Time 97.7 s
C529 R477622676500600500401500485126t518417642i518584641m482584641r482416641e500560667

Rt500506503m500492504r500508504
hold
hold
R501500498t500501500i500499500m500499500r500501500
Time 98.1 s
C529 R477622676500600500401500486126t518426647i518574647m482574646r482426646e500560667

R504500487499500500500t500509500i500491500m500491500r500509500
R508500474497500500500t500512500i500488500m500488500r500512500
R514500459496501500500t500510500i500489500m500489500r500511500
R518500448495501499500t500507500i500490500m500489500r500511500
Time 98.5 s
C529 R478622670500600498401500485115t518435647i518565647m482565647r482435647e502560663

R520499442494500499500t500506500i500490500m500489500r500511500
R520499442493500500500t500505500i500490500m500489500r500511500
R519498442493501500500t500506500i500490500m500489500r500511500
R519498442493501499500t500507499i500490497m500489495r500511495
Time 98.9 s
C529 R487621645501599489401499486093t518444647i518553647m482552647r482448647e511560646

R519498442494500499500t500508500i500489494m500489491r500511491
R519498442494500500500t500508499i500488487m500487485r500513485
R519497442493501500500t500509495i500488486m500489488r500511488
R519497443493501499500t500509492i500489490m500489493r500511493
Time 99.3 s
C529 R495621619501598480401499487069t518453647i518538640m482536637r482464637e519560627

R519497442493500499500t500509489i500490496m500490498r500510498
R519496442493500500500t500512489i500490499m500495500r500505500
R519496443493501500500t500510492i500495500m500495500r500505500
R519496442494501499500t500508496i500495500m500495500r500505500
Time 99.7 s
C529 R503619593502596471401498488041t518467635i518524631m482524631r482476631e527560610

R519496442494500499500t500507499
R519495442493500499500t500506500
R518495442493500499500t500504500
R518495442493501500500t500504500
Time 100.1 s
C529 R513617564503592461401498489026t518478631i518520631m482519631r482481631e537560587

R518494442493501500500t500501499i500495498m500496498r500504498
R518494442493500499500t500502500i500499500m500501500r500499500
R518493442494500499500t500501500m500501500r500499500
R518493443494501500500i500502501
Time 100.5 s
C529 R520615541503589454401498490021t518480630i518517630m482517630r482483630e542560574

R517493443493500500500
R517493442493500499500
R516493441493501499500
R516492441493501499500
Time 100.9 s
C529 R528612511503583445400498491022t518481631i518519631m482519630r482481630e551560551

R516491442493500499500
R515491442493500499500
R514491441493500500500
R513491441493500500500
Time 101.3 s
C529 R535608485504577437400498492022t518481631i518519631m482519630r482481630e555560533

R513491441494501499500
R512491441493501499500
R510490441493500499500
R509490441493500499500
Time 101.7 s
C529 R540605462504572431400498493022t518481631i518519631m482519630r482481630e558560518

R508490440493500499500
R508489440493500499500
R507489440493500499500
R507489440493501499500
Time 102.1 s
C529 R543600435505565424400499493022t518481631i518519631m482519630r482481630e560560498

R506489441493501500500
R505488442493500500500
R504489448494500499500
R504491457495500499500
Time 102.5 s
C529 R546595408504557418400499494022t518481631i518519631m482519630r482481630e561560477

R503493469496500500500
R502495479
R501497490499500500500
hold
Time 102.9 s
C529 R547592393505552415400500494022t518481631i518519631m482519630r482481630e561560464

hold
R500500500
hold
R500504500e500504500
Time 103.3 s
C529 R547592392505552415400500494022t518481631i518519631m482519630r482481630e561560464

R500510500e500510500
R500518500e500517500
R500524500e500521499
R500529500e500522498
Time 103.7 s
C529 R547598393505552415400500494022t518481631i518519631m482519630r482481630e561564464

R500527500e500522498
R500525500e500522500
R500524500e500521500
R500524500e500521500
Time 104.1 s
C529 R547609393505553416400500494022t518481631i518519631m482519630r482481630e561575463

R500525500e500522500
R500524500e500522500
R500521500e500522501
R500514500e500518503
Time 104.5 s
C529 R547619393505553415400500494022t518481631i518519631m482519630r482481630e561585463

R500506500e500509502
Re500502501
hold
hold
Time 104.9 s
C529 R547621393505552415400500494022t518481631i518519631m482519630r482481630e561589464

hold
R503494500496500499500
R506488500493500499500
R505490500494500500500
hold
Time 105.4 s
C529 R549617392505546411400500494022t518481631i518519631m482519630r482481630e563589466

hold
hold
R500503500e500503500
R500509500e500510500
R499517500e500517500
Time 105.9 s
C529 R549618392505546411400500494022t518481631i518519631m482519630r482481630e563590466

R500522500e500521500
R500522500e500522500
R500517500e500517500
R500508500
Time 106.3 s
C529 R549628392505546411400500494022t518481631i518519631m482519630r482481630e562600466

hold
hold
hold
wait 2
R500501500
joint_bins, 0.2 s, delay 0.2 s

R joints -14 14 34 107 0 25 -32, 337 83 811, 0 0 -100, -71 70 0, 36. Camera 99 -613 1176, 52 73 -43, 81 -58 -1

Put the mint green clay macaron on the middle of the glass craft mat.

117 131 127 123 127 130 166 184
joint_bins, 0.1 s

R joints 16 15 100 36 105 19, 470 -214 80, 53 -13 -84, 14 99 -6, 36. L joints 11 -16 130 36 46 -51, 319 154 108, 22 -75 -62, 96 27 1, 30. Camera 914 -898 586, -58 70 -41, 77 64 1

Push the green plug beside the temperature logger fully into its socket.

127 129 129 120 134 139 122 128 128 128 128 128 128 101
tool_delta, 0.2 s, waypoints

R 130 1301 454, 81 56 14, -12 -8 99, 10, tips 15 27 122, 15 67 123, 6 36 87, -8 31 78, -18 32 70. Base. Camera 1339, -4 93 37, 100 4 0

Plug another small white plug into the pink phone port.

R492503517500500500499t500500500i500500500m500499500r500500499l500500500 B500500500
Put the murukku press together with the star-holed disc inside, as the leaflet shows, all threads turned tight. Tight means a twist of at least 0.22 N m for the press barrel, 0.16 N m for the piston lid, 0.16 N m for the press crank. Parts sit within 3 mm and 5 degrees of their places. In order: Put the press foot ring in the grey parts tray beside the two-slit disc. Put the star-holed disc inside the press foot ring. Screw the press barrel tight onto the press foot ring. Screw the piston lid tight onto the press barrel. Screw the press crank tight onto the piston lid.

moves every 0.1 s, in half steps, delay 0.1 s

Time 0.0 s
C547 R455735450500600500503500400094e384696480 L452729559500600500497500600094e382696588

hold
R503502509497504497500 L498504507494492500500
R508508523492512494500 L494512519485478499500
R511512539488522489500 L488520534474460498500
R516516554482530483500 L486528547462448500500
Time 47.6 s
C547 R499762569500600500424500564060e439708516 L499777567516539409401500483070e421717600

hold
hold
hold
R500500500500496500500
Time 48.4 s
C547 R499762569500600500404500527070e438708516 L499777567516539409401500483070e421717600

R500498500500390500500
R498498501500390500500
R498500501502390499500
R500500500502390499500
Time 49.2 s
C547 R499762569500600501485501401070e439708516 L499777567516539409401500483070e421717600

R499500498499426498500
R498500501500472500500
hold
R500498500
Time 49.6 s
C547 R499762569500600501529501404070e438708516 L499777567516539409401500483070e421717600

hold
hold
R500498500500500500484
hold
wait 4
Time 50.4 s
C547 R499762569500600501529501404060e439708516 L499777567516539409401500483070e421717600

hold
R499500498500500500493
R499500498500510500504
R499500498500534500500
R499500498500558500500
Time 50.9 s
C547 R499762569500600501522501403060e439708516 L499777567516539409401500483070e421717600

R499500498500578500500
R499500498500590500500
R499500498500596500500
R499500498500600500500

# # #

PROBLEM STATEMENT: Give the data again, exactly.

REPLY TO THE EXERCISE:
Time 97.7 s
C529 R477622676500600500401500485126t518417642i518584641m482584641r482416641e500560667

Rt500506503m500492504r500508504
hold
hold
R501500498t500501500i500499500m500499500r500501500
Time 98.1 s
C529 R477622676500600500401500486126t518426647i518574647m482574646r482426646e500560667

R504500487499500500500t500509500i500491500m500491500r500509500
R508500474497500500500t500512500i500488500m500488500r500512500
R514500459496501500500t500510500i500489500m500489500r500511500
R518500448495501499500t500507500i500490500m500489500r500511500
Time 98.5 s
C529 R478622670500600498401500485115t518435647i518565647m482565647r482435647e502560663

R520499442494500499500t500506500i500490500m500489500r500511500
R520499442493500500500t500505500i500490500m500489500r500511500
R519498442493501500500t500506500i500490500m500489500r500511500
R519498442493501499500t500507499i500490497m500489495r500511495
Time 98.9 s
C529 R487621645501599489401499486093t518444647i518553647m482552647r482448647e511560646

R519498442494500499500t500508500i500489494m500489491r500511491
R519498442494500500500t500508499i500488487m500487485r500513485
R519497442493501500500t500509495i500488486m500489488r500511488
R519497443493501499500t500509492i500489490m500489493r500511493
Time 99.3 s
C529 R495621619501598480401499487069t518453647i518538640m482536637r482464637e519560627

R519497442493500499500t500509489i500490496m500490498r500510498
R519496442493500500500t500512489i500490499m500495500r500505500
R519496443493501500500t500510492i500495500m500495500r500505500
R519496442494501499500t500508496i500495500m500495500r500505500
Time 99.7 s
C529 R503619593502596471401498488041t518467635i518524631m482524631r482476631e527560610

R519496442494500499500t500507499
R519495442493500499500t500506500
R518495442493500499500t500504500
R518495442493501500500t500504500
Time 100.1 s
C529 R513617564503592461401498489026t518478631i518520631m482519631r482481631e537560587

R518494442493501500500t500501499i500495498m500496498r500504498
R518494442493500499500t500502500i500499500m500501500r500499500
R518493442494500499500t500501500m500501500r500499500
R518493443494501500500i500502501
Time 100.5 s
C529 R520615541503589454401498490021t518480630i518517630m482517630r482483630e542560574

R517493443493500500500
R517493442493500499500
R516493441493501499500
R516492441493501499500
Time 100.9 s
C529 R528612511503583445400498491022t518481631i518519631m482519630r482481630e551560551

R516491442493500499500
R515491442493500499500
R514491441493500500500
R513491441493500500500
Time 101.3 s
C529 R535608485504577437400498492022t518481631i518519631m482519630r482481630e555560533

R513491441494501499500
R512491441493501499500
R510490441493500499500
R509490441493500499500
Time 101.7 s
C529 R540605462504572431400498493022t518481631i518519631m482519630r482481630e558560518

R508490440493500499500
R508489440493500499500
R507489440493500499500
R507489440493501499500
Time 102.1 s
C529 R543600435505565424400499493022t518481631i518519631m482519630r482481630e560560498

R506489441493501500500
R505488442493500500500
R504489448494500499500
R504491457495500499500
Time 102.5 s
C529 R546595408504557418400499494022t518481631i518519631m482519630r482481630e561560477

R503493469496500500500
R502495479
R501497490499500500500
hold
Time 102.9 s
C529 R547592393505552415400500494022t518481631i518519631m482519630r482481630e561560464

hold
R500500500
hold
R500504500e500504500
Time 103.3 s
C529 R547592392505552415400500494022t518481631i518519631m482519630r482481630e561560464

R500510500e500510500
R500518500e500517500
R500524500e500521499
R500529500e500522498
Time 103.7 s
C529 R547598393505552415400500494022t518481631i518519631m482519630r482481630e561564464

R500527500e500522498
R500525500e500522500
R500524500e500521500
R500524500e500521500
Time 104.1 s
C529 R547609393505553416400500494022t518481631i518519631m482519630r482481630e561575463

R500525500e500522500
R500524500e500522500
R500521500e500522501
R500514500e500518503
Time 104.5 s
C529 R547619393505553415400500494022t518481631i518519631m482519630r482481630e561585463

R500506500e500509502
Re500502501
hold
hold
Time 104.9 s
C529 R547621393505552415400500494022t518481631i518519631m482519630r482481630e561589464

hold
R503494500496500499500
R506488500493500499500
R505490500494500500500
hold
Time 105.4 s
C529 R549617392505546411400500494022t518481631i518519631m482519630r482481630e563589466

hold
hold
R500503500e500503500
R500509500e500510500
R499517500e500517500
Time 105.9 s
C529 R549618392505546411400500494022t518481631i518519631m482519630r482481630e563590466

R500522500e500521500
R500522500e500522500
R500517500e500517500
R500508500
Time 106.3 s
C529 R549628392505546411400500494022t518481631i518519631m482519630r482481630e562600466

hold
hold
hold
wait 2
R500501500
joint_bins, 0.2 s, delay 0.2 s

R joints -14 14 34 107 0 25 -32, 337 83 811, 0 0 -100, -71 70 0, 36. Camera 99 -613 1176, 52 73 -43, 81 -58 -1

Put the mint green clay macaron on the middle of the glass craft mat.

117 131 127 123 127 130 166 184
joint_bins, 0.1 s

R joints 16 15 100 36 105 19, 470 -214 80, 53 -13 -84, 14 99 -6, 36. L joints 11 -16 130 36 46 -51, 319 154 108, 22 -75 -62, 96 27 1, 30. Camera 914 -898 586, -58 70 -41, 77 64 1

Push the green plug beside the temperature logger fully into its socket.

127 129 129 120 134 139 122 128 128 128 128 128 128 101
tool_delta, 0.2 s, waypoints

R 130 1301 454, 81 56 14, -12 -8 99, 10, tips 15 27 122, 15 67 123, 6 36 87, -8 31 78, -18 32 70. Base. Camera 1339, -4 93 37, 100 4 0

Plug another small white plug into the pink phone port.

R492503517500500500499t500500500i500500500m500499500r500500499l500500500 B500500500
Put the murukku press together with the star-holed disc inside, as the leaflet shows, all threads turned tight. Tight means a twist of at least 0.22 N m for the press barrel, 0.16 N m for the piston lid, 0.16 N m for the press crank. Parts sit within 3 mm and 5 degrees of their places. In order: Put the press foot ring in the grey parts tray beside the two-slit disc. Put the star-holed disc inside the press foot ring. Screw the press barrel tight onto the press foot ring. Screw the piston lid tight onto the press barrel. Screw the press crank tight onto the piston lid.

moves every 0.1 s, in half steps, delay 0.1 s

Time 0.0 s
C547 R455735450500600500503500400094e384696480 L452729559500600500497500600094e382696588

hold
R503502509497504497500 L498504507494492500500
R508508523492512494500 L494512519485478499500
R511512539488522489500 L488520534474460498500
R516516554482530483500 L486528547462448500500
Time 47.6 s
C547 R499762569500600500424500564060e439708516 L499777567516539409401500483070e421717600

hold
hold
hold
R500500500500496500500
Time 48.4 s
C547 R499762569500600500404500527070e438708516 L499777567516539409401500483070e421717600

R500498500500390500500
R498498501500390500500
R498500501502390499500
R500500500502390499500
Time 49.2 s
C547 R499762569500600501485501401070e439708516 L499777567516539409401500483070e421717600

R499500498499426498500
R498500501500472500500
hold
R500498500
Time 49.6 s
C547 R499762569500600501529501404070e438708516 L499777567516539409401500483070e421717600

hold
hold
R500498500500500500484
hold
wait 4
Time 50.4 s
C547 R499762569500600501529501404060e439708516 L499777567516539409401500483070e421717600

hold
R499500498500500500493
R499500498500510500504
R499500498500534500500
R499500498500558500500
Time 50.9 s
C547 R499762569500600501522501403060e439708516 L499777567516539409401500483070e421717600

R499500498500578500500
R499500498500590500500
R499500498500596500500
R499500498500600500500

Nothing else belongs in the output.